I coughed. “I don't need reminding of
that
, thanks.”
“Well, maybe this is it,” said the taxi driver. “Maybe this is where the birds take over. Mind you, I'd like to see a bird trying to drive this hack. The fan belt slipped off twice this morning. I'd like to see a bird put a fan belt back on.”
I paid the driver and walked through the automatic doors into the cool precincts of the hospital. It was all very tasteful in there. Italian tiles on the floor, paintings by David Hockney, palm trees, and soft music. You didn't come to Elmwood Foundation Hospital unless your medical insurance was well paid up.
The receptionist was a buxom girl in a tight white dress who must have tipped the balance for many a touch-and-go coronary patient. She had bouffant black hair, in which her nurse's cap nestled like a neatly laid egg, and enough teeth for herself and three others like her. Not that there could have been three others like her, or even one.
“Hi,” she said. “I'm Karen.”
“Hi, Karen, I'm John. What are you doing tonight?”
She smiled. “This is Wednesday. My hair wash night.”
I looked up at her beehive. “You mean you wash that thing? I thought you just had it revarnished.”
She went huffy after that, and prodded a button to page Dr. Jarvis. “Some of us still believe in the old values,” she said tartly.
“You mean like stiletto heels and cars with fins?”
“What's wrong with stiletto heels and cars with fins?”
“Don't ask me, ask Claes Oldenburg.”
The receptionist blinked sooty eyelashes. “Claes Oldenburg? Is he an intern?”

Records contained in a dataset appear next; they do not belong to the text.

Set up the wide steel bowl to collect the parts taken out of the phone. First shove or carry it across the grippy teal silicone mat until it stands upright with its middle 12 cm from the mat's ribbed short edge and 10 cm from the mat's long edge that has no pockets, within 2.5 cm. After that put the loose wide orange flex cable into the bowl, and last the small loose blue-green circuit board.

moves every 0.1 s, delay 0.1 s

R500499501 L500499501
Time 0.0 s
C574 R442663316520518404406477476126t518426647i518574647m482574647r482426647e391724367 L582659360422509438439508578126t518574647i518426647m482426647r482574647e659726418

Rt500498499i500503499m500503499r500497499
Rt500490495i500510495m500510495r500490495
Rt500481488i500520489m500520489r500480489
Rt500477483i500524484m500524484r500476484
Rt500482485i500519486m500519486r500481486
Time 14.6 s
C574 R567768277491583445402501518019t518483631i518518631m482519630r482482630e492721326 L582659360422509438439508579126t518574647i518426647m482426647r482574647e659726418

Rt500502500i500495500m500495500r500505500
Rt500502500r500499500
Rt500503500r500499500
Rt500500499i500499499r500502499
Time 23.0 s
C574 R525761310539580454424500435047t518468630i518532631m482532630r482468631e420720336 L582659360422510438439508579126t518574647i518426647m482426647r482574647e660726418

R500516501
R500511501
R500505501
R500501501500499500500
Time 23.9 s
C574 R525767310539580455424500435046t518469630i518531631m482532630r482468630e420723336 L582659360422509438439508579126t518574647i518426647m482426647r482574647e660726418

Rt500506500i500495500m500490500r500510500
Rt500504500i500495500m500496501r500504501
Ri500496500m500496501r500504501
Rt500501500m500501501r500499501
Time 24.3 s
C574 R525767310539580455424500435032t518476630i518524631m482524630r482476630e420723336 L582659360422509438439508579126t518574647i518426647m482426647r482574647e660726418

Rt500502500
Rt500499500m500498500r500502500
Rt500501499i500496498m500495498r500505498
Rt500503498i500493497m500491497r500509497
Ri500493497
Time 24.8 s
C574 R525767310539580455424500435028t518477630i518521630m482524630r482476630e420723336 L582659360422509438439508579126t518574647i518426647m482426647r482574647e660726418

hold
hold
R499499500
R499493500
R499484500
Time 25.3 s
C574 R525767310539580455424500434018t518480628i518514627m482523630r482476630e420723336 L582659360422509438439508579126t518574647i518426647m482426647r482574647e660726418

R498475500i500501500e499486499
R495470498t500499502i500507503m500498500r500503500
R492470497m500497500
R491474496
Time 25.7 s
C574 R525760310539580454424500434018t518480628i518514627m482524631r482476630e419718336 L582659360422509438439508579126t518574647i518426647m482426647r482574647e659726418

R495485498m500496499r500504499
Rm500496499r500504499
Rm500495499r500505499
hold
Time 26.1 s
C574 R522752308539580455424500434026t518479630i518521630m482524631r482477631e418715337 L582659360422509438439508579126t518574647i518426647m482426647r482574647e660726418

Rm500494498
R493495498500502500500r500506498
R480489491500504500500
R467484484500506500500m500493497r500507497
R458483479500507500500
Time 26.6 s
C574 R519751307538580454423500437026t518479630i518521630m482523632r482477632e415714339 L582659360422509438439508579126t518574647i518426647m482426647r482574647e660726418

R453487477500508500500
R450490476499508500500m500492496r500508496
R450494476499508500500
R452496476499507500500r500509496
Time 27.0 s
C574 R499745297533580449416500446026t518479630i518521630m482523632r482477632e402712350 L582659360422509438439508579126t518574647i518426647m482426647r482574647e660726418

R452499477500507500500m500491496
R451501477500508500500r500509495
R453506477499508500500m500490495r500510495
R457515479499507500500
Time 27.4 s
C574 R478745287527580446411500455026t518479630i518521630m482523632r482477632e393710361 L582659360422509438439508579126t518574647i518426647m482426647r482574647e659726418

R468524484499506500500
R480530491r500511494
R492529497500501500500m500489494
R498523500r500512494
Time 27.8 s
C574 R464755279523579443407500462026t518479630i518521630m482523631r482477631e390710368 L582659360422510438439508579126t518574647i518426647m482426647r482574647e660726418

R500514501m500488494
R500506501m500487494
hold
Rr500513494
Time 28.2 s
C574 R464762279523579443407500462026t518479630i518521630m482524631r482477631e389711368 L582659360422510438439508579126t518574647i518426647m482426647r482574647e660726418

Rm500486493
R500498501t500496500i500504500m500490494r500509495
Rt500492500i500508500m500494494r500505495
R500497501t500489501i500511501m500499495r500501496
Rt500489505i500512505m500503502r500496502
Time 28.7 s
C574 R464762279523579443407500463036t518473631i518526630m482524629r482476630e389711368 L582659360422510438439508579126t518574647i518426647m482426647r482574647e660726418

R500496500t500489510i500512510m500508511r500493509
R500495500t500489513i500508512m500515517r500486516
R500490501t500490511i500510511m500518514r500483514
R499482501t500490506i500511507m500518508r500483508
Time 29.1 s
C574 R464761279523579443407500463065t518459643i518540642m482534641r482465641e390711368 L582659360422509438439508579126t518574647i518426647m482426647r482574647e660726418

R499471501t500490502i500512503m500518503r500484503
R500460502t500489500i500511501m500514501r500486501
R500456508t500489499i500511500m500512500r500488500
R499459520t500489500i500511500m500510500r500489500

Dr. Jarvis mercifully appeared from the elevator, and came across with his hand out.
“John! Am I glad to see you!”
I nodded meaningfully toward the brunette receptionist. “The feeling could be mutual,” I told him. “I think your front-desk lady keeps her brains in her bottom drawer.”
Dr. Jarvis ushered me over to the elevator, and we rose up to the fifth floor. Gentle muzak played “Moon River” which (unless you had any taste in music) was supposed to be soothing.
We emerged in a shiny corridor that was lit by dim fluorescent tubes and hung with mediocre lithographs of Mill Valley and Sausalito. Dr. Jarvis led the way down to a pair of wide mahogany doors and pushed them open. I followed obediently and found myself in an observation room, with one glass wall that looked into the murky, blue-lit depths of an intensive-care unit. Dr. Jarvis said, “Go ahead,” and I walked across the tiled floor and peered through the glass.
The sight of Bryan in that livid blue room, lying on a bed with his naked skull resting on a pillow, and his full fleshed body in a green medical gown was eerie and frightening. Even though I'd seen him before, and actually had the shock of trying to drag him out of the chimney, this grinning skeletal vision was almost too much for me. But what was worse was the electrical screen monitor beside his bed, which showed his heartbeats coming slow but regular, tiny traveling blips of light that meant:
I am still alive
.
“I don't believe it,” I whispered. “I can see it with my own eyes, but I just don't believe it.”
Dr. Jarvis came up and stood next to me. He was very white, and there were mauve smudges of tiredness under his eyes. “Nor do I. But there it is. His heartbeat is very slow, but it's regular and strong. If we killed him now, there would be no doubt at all that we would technically be committing a homicide.”